Question: My doctor saw a patient in the office (99215) and then decided to admit her to the ICU. When he saw the patient in the ICU later that same day, he documented and billed 99291. May we bill both services?
Answer: If your physician performed all the components required for the office E/M service prior to the critical care (minimum of 30 minutes) service in the ICU, you may be able to bill each service separately. The key is that your doctor must complete two separate services, with the standard E/M service distinct from the critical care services provided. You also want to be sure that the documentation meets all of the requirements for a critical care service. Simply being in the ICU is not sufficient to support reporting a critical care code.

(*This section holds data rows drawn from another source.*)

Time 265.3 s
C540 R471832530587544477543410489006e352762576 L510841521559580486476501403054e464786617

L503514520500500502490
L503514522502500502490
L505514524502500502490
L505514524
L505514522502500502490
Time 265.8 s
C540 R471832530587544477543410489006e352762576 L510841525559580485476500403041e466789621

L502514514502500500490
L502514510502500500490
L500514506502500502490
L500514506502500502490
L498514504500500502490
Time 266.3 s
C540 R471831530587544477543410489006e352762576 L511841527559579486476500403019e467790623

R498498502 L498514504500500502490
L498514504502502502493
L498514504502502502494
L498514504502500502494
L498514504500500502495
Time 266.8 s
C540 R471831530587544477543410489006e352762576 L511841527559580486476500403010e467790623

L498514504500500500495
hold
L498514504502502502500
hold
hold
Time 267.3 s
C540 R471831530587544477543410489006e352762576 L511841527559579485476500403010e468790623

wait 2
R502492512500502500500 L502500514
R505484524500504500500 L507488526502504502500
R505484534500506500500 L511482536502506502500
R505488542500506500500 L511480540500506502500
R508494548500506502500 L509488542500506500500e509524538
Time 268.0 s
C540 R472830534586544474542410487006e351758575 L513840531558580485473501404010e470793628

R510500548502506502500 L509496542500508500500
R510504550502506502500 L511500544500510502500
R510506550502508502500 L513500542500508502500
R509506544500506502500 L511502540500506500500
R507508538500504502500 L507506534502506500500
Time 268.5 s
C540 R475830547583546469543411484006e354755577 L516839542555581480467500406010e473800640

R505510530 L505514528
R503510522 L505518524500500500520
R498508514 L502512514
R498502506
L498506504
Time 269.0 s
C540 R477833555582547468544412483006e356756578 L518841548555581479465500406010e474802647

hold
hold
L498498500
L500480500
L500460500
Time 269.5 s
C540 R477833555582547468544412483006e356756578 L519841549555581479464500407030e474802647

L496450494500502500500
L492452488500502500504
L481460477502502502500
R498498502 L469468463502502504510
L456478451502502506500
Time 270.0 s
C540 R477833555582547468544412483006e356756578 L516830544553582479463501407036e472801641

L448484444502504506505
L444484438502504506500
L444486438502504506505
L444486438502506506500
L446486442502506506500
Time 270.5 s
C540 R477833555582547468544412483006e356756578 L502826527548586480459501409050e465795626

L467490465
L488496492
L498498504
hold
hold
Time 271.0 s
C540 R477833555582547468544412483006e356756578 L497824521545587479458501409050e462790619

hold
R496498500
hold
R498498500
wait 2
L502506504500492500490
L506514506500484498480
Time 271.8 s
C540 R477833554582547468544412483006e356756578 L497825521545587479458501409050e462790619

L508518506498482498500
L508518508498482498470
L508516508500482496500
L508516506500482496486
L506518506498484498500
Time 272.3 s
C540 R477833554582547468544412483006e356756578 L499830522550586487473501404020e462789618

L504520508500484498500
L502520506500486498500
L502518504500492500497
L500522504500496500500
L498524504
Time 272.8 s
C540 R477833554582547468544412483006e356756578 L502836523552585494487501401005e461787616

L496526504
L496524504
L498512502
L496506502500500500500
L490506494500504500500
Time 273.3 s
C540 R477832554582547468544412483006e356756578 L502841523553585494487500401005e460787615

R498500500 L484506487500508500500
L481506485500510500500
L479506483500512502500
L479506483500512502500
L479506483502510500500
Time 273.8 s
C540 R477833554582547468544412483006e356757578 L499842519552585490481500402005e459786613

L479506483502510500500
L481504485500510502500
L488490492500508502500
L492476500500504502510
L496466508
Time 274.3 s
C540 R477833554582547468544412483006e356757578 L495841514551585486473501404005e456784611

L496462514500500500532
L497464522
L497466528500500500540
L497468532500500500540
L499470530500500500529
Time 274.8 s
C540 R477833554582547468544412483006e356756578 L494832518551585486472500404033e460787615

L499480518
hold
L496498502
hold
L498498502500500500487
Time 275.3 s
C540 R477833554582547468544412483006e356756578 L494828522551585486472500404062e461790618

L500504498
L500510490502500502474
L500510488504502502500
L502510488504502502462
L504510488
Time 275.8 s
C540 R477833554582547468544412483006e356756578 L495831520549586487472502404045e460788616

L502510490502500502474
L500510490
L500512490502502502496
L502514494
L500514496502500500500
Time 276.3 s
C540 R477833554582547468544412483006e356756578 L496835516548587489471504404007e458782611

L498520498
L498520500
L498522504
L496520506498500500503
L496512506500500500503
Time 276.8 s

Assuming the encounters meet the requirements, you should report 99215 (Office or other outpatient visit for the evaluation and management of an established patient …) for the office E/M, and report 99291 (Critical care, evaluation and management of the critically ill or critically injured patient; first 30-74 minutes) for the first 30-74 minutes of critical care services provided. Depending on the payer, you may need to append modifier 25 (Significant, separately identifiable evaluation and management service by the same physician on the same day of the procedure or other service) to 99215 to indicate that it was a separate service
Denial prevention: Medicare advises physicians "to submit documentation to support a claim when critical care is additionally reported on the same calendar date as when other evaluation and management services are provided to a patient by the same physician or physicians of the same specialty in a group practice," according to Medicare Claims Processing Manual, Chapter 12, Section 30.6.12.H (www.cms.gov/Regulations-and-Guidance/Guidance/Manuals/downloads/clm104c12.pdf).
Watch for: If the encounter began as a standard E/M and ended with services that meet the requirements for a critical care code, you should report only the critical care code. However, for services that don’t meet the 30 minute critical care threshold, report the appropriate E/M code.